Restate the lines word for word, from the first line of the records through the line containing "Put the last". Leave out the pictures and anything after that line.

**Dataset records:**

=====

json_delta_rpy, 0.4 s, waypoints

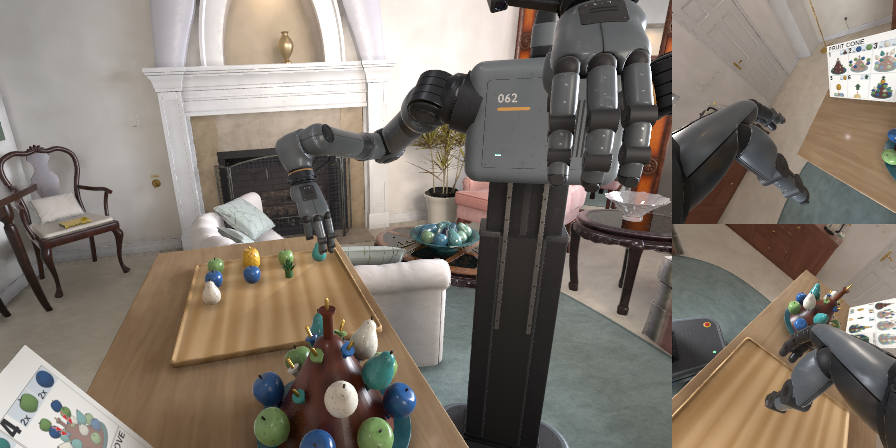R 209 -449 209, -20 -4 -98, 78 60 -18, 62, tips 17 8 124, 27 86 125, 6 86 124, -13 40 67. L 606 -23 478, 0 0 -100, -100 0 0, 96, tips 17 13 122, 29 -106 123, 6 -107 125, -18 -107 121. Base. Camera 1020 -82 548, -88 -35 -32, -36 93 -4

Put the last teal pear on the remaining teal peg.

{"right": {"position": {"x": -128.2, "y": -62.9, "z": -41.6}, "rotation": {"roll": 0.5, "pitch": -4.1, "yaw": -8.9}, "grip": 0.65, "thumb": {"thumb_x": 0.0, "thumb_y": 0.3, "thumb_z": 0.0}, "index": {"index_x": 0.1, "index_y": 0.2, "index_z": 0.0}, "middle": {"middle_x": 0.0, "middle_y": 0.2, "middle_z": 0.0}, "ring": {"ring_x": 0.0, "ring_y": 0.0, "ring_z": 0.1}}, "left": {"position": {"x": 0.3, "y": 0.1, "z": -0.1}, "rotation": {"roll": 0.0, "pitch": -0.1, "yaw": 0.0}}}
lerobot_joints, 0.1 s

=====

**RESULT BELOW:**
json_delta_rpy, 0.4 s, waypoints

R 209 -449 209, -20 -4 -98, 78 60 -18, 62, tips 17 8 124, 27 86 125, 6 86 124, -13 40 67. L 606 -23 478, 0 0 -100, -100 0 0, 96, tips 17 13 122, 29 -106 123, 6 -107 125, -18 -107 121. Base. Camera 1020 -82 548, -88 -35 -32, -36 93 -4

Put the last teal pear on the remaining teal peg.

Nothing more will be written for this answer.